Expand a run-length encoded string like '3[a2[bc]]' into 'abcbcabcbcabcbc' — Wix applies this exact nested-expansion pattern to CSS shorthand parsing and to template-variable substitution in their email and site-builder engines.

By Alex Chen, Founder, InterviewChamp.AI · Last verified

Problem

Given an encoded string, return its decoded form. The encoding rule is k[encoded_string], where encoded_string inside brackets is repeated exactly k times. The input is always valid: no extra white spaces, brackets are well-formed, digits represent repetition counts only, and the original data does not contain digits.

Constraints

  • 1 <= s.length <= 30
  • s consists of lowercase English letters, digits, and square brackets '[]'
  • All the integers in s are in the range [1, 300]

Examples

Example 1

Input
s = "3[a]2[bc]"
Output
"aaabcbc"

Example 2

Input
s = "3[a2[c]]"
Output
"accaccacc"

Explanation: Inner 2[c] expands to 'cc', then outer 3[a + cc] = 'accaccacc'

Approaches

1. Recursive descent

Use an index pointer and recurse when a '[' is encountered; unwind back to the caller when ']' is hit. Naturally models nested structure.

Time
O(max_expansion)
Space
O(depth * max_expansion)
function decodeString(s) {
  let i = 0;

  function decode() {
    let result = '';
    let num = 0;
    while (i < s.length && s[i] !== ']') {
      if (s[i] >= '0' && s[i] <= '9') {
        num = num * 10 + Number(s[i]);
        i++;
      } else if (s[i] === '[') {
        i++; // skip '['
        const inner = decode();
        i++; // skip ']'
        result += inner.repeat(num);
        num = 0;
      } else {
        result += s[i];
        i++;
      }
    }
    return result;
  }

  return decode();
}

Tradeoff:

2. Iterative stack

Use two stacks — one for counts and one for partial strings. On '[', push current state.
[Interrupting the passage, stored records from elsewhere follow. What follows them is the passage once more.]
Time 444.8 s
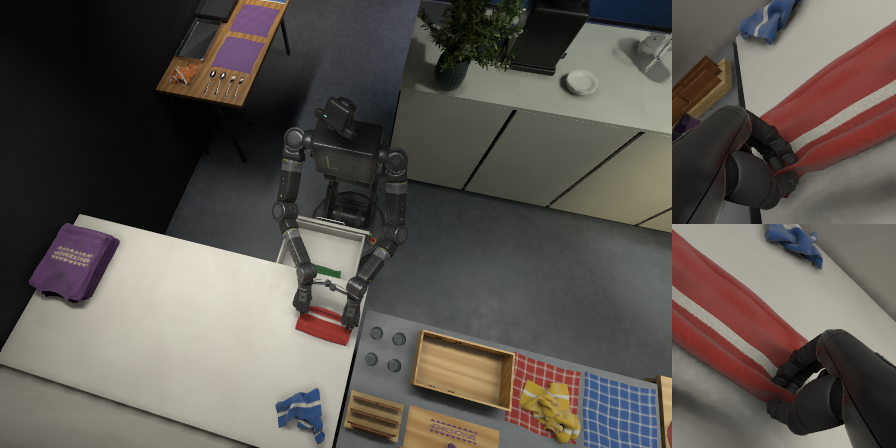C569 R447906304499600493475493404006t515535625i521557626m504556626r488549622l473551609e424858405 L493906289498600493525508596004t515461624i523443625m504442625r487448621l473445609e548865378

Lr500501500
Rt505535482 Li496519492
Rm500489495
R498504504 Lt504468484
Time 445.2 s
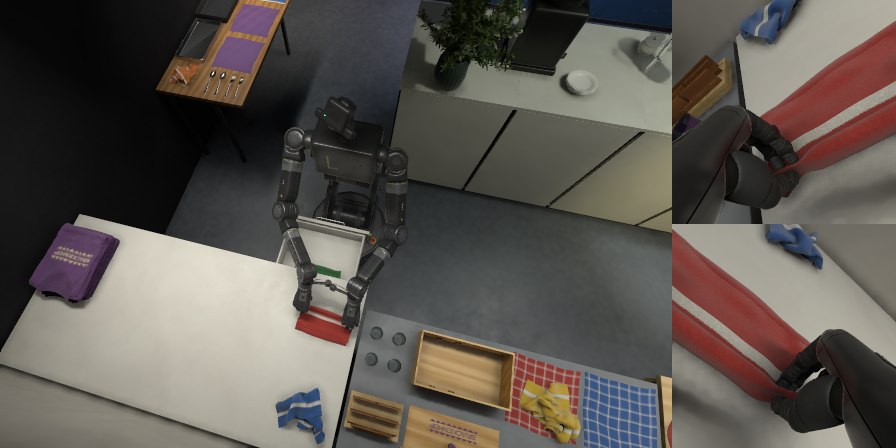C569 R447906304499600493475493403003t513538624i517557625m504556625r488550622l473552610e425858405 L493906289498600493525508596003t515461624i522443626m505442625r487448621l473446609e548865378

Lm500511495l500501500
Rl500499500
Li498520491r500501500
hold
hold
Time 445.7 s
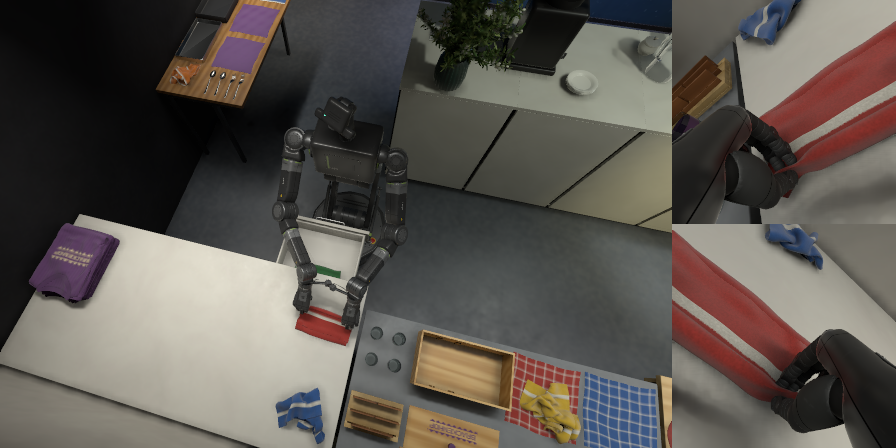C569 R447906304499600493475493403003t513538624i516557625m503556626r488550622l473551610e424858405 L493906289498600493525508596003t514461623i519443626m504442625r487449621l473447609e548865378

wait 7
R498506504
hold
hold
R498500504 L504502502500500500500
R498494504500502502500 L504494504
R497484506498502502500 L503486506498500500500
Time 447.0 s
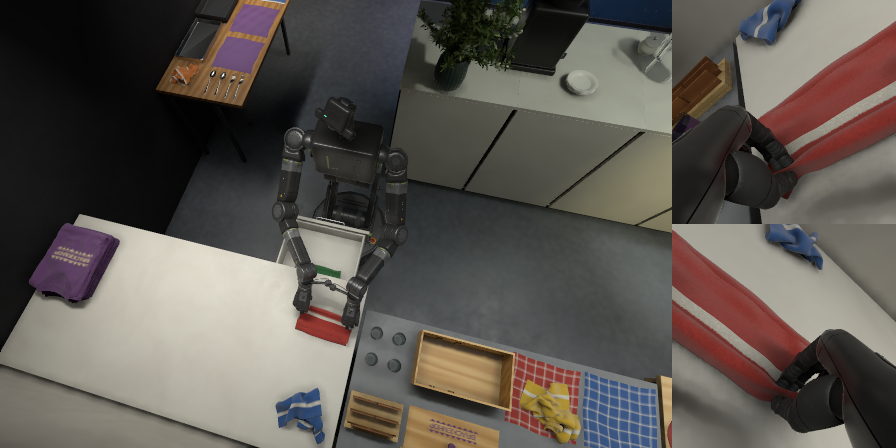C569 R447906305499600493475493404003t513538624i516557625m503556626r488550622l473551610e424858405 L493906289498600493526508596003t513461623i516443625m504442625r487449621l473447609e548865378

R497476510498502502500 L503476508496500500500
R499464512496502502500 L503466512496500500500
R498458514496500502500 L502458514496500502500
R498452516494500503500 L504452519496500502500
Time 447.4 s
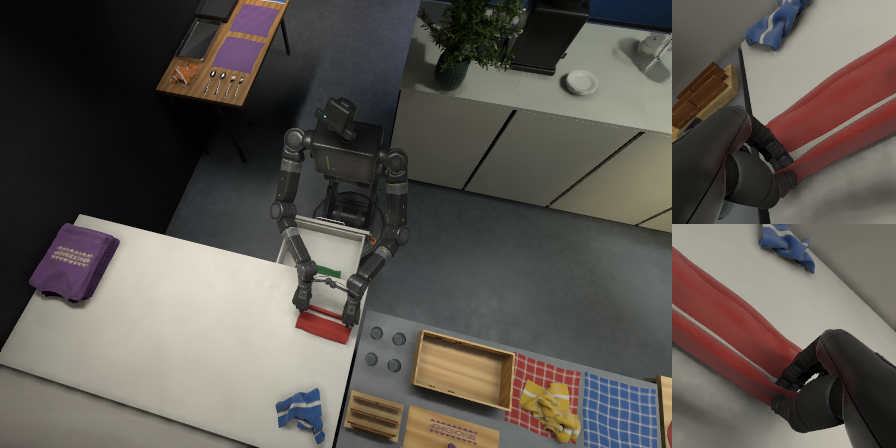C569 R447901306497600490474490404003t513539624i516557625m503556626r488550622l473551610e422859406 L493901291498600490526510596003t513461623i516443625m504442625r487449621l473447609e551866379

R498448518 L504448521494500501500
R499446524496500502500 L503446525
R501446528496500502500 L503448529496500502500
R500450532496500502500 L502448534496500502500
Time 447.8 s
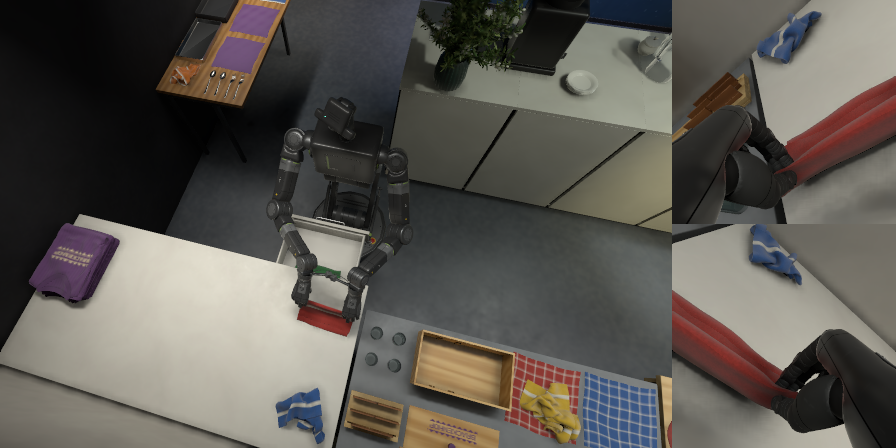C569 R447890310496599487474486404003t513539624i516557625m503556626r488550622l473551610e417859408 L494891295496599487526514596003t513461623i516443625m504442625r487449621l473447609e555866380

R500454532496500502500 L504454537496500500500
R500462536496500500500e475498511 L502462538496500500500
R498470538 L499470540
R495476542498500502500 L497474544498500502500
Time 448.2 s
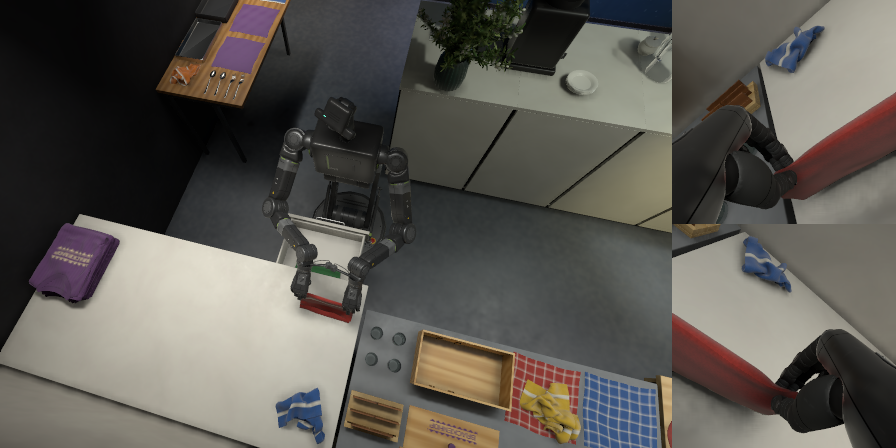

On ']', pop and multiply.

Time
O(max_expansion)
Space
O(depth)
function decodeString(s) {
  const countStack = [];
  const strStack = [];
  let current = '';
  let num = 0;

  for (const ch of s) {
    if (ch >= '0' && ch <= '9') {
      num = num * 10 + Number(ch);
    } else if (ch === '[') {
      countStack.push(num);
      strStack.push(current);
      current = '';
      num = 0;
    } else if (ch === ']') {
      const count = countStack.pop();
      const prev = strStack.pop();
      current = prev + current.repeat(count);
    } else {
      current += ch;
    }
  }

  return current;
}

Tradeoff:

Wix-specific tips

Wix interviewers use this to see whether you naturally reach for a stack when nesting depth is variable. Naming the pattern 'bracket-matched stack' and noting that it underpins CSS-in-JS template parsing at Wix lands you in territory that's directly relevant to the team's daily work.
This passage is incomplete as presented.